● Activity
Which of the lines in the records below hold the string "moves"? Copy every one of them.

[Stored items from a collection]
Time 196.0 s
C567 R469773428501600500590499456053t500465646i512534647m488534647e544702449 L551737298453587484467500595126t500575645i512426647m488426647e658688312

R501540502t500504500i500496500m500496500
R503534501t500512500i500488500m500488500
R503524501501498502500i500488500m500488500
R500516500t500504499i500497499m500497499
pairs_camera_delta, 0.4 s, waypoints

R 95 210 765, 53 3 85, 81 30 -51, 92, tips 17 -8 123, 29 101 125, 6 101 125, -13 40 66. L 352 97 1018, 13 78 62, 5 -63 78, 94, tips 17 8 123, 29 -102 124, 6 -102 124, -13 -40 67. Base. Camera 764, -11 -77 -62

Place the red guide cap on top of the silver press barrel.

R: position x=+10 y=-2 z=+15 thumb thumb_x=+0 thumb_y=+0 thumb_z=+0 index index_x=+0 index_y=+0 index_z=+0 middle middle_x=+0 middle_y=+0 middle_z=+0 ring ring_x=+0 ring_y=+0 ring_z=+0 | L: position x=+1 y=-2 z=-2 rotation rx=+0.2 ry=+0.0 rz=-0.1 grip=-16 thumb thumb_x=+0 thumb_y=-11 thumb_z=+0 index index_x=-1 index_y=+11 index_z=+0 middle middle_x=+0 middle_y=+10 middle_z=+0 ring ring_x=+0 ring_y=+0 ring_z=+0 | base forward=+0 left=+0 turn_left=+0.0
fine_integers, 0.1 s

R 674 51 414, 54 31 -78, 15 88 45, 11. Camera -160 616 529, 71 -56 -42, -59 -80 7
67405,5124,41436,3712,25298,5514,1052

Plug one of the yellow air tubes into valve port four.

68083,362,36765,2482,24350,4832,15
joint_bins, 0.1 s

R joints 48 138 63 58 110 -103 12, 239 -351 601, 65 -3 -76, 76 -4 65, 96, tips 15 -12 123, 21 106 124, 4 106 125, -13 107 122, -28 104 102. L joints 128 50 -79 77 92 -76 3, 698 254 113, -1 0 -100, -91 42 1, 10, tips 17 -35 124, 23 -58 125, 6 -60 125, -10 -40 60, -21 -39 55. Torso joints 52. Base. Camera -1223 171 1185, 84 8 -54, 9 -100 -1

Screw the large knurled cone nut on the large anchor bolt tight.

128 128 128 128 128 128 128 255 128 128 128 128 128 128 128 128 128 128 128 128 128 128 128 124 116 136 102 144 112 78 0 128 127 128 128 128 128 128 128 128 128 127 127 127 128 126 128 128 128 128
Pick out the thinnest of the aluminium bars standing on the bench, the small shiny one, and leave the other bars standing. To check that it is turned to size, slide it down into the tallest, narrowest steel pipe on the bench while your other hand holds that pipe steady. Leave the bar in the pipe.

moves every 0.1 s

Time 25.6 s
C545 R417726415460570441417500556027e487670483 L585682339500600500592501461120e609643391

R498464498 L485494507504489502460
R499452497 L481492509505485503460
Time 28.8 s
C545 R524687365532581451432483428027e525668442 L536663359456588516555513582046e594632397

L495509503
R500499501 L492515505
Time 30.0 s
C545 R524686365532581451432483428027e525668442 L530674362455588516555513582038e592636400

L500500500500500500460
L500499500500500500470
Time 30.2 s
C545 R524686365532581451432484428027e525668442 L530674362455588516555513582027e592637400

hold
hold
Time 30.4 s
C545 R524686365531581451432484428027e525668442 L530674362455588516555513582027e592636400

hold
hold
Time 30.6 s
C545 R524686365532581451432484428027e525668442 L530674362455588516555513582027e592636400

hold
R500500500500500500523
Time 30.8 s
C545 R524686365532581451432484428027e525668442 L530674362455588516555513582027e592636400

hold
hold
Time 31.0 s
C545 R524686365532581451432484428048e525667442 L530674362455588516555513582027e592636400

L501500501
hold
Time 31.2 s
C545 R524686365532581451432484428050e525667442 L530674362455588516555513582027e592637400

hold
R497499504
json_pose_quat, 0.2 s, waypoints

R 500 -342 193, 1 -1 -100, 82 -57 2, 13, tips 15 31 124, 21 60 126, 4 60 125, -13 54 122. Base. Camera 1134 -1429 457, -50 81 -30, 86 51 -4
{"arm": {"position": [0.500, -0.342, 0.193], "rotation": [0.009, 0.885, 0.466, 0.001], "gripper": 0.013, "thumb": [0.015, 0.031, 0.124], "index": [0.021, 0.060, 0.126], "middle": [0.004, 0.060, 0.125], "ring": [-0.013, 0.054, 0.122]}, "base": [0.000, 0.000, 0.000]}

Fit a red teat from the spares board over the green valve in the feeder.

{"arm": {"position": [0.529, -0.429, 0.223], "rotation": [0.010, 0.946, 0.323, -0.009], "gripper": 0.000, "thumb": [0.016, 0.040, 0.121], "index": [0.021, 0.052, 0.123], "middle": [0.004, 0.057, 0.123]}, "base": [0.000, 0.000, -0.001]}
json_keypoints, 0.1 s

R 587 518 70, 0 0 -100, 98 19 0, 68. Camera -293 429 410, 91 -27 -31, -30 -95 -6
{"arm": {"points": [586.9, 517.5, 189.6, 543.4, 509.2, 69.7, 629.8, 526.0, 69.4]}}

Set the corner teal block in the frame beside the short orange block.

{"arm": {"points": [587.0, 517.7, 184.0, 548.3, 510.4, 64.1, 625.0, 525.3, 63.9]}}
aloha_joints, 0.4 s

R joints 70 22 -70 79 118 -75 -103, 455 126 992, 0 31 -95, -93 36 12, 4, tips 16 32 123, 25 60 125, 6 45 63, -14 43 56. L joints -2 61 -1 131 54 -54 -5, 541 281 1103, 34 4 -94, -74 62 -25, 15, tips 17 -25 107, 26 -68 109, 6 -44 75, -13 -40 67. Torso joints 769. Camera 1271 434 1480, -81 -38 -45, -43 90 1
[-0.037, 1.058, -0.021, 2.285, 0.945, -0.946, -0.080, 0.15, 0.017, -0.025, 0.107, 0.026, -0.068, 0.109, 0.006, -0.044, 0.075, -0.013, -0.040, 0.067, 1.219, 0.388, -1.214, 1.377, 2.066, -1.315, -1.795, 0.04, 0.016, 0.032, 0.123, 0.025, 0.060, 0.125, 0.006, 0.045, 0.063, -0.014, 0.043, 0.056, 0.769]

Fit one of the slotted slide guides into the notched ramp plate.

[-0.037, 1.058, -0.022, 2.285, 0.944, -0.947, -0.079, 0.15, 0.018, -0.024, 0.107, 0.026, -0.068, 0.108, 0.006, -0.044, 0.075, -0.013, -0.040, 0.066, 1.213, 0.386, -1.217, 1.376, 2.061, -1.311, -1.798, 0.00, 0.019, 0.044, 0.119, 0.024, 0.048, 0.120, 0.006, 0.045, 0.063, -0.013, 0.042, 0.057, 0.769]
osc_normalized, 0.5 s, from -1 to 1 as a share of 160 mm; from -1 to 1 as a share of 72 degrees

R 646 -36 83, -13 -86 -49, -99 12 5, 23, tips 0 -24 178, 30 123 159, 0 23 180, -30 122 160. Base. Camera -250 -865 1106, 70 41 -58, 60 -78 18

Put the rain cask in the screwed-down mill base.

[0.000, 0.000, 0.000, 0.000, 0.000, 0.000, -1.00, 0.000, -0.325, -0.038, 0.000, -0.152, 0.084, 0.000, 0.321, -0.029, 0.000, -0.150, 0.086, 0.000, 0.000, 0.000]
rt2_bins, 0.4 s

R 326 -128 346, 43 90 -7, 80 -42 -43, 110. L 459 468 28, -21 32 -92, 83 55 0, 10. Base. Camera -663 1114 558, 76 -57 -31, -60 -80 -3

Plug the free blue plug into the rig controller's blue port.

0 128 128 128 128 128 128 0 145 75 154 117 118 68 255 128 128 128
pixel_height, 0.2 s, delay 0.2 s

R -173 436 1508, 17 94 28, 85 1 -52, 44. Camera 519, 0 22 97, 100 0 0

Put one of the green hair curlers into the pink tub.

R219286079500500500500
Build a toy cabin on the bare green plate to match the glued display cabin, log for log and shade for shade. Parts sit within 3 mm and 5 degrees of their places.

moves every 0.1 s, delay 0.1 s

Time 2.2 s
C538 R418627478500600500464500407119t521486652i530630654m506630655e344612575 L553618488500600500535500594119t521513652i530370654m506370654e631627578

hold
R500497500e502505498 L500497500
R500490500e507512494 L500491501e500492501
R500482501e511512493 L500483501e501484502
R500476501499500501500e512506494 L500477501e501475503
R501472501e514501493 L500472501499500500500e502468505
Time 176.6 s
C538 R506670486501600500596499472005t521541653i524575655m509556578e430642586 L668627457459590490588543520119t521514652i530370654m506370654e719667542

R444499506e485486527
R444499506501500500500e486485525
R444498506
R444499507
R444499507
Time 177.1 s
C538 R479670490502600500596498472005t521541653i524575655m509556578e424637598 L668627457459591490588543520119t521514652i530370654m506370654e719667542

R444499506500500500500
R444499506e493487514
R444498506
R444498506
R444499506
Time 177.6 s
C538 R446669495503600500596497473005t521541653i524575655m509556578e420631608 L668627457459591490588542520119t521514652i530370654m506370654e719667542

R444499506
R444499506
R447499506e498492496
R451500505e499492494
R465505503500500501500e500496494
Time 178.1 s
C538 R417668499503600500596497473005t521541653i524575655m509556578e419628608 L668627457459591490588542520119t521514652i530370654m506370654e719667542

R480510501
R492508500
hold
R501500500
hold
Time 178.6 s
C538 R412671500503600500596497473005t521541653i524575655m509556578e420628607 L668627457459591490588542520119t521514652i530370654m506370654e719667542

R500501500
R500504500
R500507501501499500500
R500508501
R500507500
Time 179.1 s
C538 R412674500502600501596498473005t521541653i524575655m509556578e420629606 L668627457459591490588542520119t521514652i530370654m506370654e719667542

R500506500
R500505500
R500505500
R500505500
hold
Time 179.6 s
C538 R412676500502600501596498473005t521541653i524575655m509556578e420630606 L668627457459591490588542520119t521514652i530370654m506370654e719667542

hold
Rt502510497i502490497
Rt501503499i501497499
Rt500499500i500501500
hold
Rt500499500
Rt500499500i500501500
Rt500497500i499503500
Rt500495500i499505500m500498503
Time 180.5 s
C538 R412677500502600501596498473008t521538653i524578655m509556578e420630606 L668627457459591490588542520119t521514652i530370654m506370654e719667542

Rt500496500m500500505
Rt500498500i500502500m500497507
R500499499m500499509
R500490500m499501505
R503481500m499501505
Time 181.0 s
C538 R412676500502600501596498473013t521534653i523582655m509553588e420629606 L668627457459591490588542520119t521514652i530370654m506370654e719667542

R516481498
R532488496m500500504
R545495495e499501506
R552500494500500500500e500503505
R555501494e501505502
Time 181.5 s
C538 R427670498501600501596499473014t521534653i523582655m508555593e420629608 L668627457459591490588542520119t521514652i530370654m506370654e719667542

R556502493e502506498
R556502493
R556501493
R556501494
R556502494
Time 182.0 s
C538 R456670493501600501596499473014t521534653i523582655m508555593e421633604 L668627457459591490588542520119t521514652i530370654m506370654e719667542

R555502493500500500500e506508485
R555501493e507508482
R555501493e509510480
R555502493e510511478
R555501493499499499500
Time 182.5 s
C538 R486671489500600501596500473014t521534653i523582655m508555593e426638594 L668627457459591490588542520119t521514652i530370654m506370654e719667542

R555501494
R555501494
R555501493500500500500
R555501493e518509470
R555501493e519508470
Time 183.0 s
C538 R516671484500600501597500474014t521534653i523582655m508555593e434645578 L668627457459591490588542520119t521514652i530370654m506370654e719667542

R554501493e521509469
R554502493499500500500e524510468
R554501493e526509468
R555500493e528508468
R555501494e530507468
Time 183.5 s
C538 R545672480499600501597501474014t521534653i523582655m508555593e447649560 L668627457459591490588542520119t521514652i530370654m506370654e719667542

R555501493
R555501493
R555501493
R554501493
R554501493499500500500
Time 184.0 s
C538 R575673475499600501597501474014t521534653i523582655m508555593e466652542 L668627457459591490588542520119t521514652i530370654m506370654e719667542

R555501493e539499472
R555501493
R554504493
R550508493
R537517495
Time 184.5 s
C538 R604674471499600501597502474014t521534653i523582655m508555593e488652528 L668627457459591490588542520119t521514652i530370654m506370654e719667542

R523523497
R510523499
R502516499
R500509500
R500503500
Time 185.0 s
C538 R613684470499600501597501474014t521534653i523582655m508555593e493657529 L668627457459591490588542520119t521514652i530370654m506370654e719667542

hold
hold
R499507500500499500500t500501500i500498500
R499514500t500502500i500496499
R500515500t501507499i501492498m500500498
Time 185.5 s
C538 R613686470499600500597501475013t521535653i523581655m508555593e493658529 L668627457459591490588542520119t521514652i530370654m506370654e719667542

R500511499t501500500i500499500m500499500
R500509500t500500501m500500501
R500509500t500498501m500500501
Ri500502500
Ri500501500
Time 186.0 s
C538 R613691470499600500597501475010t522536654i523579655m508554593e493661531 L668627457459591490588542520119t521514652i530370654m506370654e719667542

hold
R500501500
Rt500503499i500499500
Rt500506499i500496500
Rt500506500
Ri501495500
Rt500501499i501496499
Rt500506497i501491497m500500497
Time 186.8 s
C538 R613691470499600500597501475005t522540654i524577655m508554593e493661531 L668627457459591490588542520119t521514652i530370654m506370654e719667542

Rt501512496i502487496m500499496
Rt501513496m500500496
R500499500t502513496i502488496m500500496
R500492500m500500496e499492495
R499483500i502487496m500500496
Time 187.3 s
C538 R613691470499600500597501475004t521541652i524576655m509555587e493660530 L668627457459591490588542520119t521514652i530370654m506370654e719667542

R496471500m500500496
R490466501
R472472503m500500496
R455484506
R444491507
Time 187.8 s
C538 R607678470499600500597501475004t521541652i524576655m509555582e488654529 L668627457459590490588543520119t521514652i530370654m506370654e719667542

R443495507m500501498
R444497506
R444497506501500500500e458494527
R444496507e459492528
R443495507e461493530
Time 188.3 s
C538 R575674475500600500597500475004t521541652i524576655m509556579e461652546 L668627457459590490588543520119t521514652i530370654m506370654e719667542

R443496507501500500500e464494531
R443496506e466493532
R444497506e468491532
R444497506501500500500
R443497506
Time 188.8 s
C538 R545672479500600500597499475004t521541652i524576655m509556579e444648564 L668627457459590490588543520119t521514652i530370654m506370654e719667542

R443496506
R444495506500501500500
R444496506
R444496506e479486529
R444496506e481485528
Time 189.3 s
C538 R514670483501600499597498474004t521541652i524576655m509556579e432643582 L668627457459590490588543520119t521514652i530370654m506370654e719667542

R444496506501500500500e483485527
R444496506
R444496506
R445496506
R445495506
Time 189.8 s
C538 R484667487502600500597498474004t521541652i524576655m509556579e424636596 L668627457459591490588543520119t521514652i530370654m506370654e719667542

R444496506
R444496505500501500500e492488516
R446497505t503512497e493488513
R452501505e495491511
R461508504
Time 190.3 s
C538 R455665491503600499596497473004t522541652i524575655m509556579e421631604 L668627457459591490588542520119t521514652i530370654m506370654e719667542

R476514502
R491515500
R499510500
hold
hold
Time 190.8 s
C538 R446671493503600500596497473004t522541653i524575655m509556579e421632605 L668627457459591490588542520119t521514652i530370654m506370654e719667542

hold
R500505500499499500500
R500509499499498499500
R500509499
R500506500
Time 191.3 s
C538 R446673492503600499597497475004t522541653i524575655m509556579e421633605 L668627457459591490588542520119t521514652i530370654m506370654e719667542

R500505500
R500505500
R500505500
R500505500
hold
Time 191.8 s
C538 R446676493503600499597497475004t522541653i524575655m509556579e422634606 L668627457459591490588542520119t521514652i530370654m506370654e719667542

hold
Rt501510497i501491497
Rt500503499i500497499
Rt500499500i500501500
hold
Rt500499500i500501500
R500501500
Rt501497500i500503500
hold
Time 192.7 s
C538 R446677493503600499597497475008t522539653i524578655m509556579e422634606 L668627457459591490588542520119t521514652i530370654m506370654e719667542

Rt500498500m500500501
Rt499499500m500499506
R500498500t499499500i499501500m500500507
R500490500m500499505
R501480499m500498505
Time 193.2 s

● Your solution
moves every 0.1 s
moves every 0.1 s, delay 0.1 s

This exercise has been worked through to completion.